Artist Sean Garrison answered, “It’s either going to be Heaven or Hell.”

And, now, yesterday’s hope is heartache, again, today.

Annual Despise

I didn’t get the windows done.

Instead, I conquered the annual “That Which I Despise.”

In record time due to:

  1. It actually being a bi-annual event.
  2. A lovely friend willing to haul me out some mulch.

I skipped 2020 with absolutely zero guilt. COVID, and none of the box stores who were just beginning delivery were willing to ship soil or mulch. I’m generally not a fan of gardening, unless it bears salsa.

Last fall, I determinedly dug up the interlocking brick border and moved each about 2 inches further in, toward the building, so there’s be future less to tend.  I also took a good number of bulbs from my oft-trampled only true floral bed. The damage really irked me at first. But, what else is a child supposed to do without siblings or much outdoor supervision? Permitting use of the imagination is a much more important investment, anyway. It’s also a convenient  reason not to attempt to weed amongst wreckage.

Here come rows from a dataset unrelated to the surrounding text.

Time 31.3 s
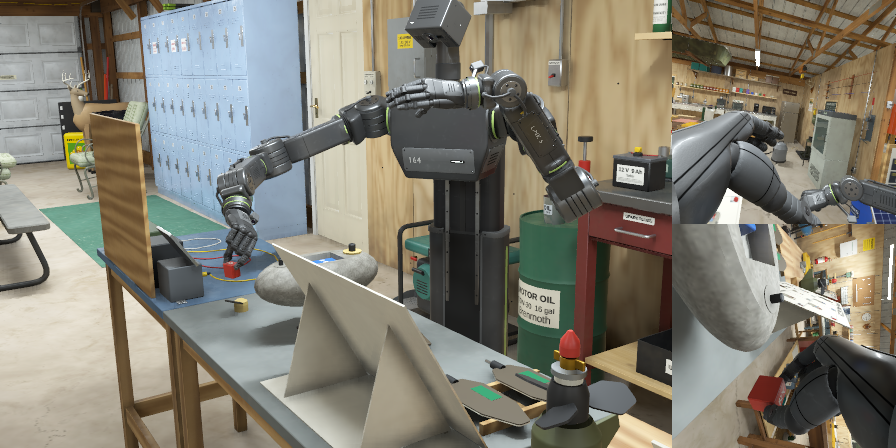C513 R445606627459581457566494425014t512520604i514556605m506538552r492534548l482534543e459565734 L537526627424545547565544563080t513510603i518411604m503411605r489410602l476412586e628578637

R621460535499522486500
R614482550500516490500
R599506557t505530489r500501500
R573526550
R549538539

The other south-side bed has been mulch, weeds and two obnoxious prickerly bushes.  I’ve tried to kill them three times. Seriously. Chopping as mercilessly as the greenery would gladly prick me, I poured multiple helpings of all-natural, safe for pets, liquid weed killer down the stumpy gullets.

The stubborn regrowth hadn’t gotten very far, when the mulch angel stopped by. A little side comment about how much I really dislike those maroon-ish meanies, prompted an immediate, “I’ll take them.”

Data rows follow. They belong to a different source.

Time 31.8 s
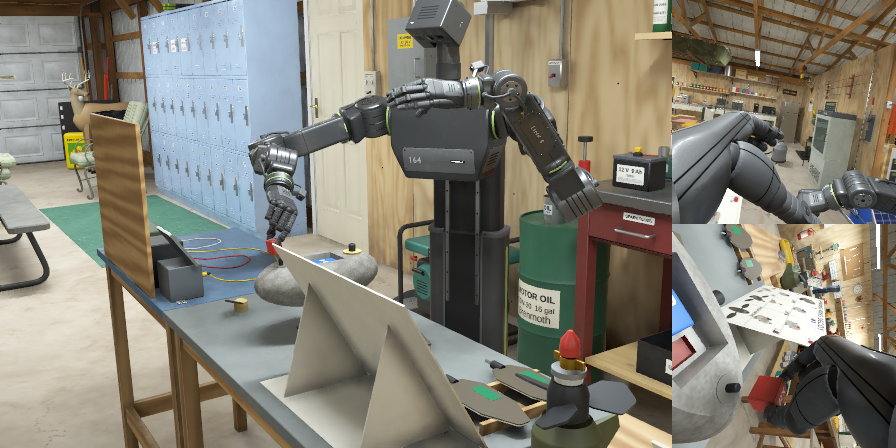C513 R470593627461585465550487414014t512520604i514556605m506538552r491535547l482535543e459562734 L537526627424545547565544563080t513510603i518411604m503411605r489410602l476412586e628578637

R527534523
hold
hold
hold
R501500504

To which I promptly replied, “Let me go grab you a shovel.”

I also pulled up two white grocery sacks, a pruner, hand rake and gloves. Happy-to see-holes devoid of dangerous thorns inspired a fiendish grin. Then, What I thought were wild-spreading, brightly beautiful purple-flowered weeds were actually flowering bulbs of some sort. A hefty number of those departed, too.

After that, the only thing left to do, was to thickly cover the rest of the space with dark brown clumps of moist wood chips. My precise method?  Dump a bag, smooth it out. Move on.

I did. I dumped a bag and a half into the two split beds leading up to my real front porch. I did take care to kind of paw some away from plants that I know are plants. Yellow daffodils, orange lilies. I also invested a few moments trimming that something-piney half-bare tree-like thing that lives to the right of a living room window. Probably not the right season to prune it, but every time the wind blows, it stretches an awkward, arm-like branch into my couch-view. It’s especially alarming at night.

From there, I rounded the corner to my new-two-years-ago railroad tie garden space that has yet to become one. I did mostly succeed in deceasing an odd, low-low-to-the-ground viny, yellow and green thing. My friend asked what the lone clump of greenery was. I don’t know, but it sort of resembles daffodil sprouts. Only thinner. I mercifully gave them breathing room, and dumped the rest of half bag I was holding.

Hostas are hardy enough that even I can’t accidentally kill them. Even when, say I didn’t forget to clip the tendrils and cut them back before the first Michigan frost. In my defense, the frost came early and I hadn’t been engaged in caring.

“Do you think I need to clear out all the dead stuff?” It was a hopefully inquiry. The hope was that the answer would be, “No.” Unfortunately, I was, as expected, informed that it would be a good idea.  

That was a quick go, too. A couple of handfuls of dry, brittle, bud branches and leftover fall foliage was all it took. Again, I considerately brushed away bits from just sprouting buried shoots. I’m particularly fond of hardly-ever-need-water and ever-expanding Hostas.

So, maybe I do have a little landscaping desire buried deep within. Maybe, I’ll indoor-pot some poblanos next to the already potted cat grass.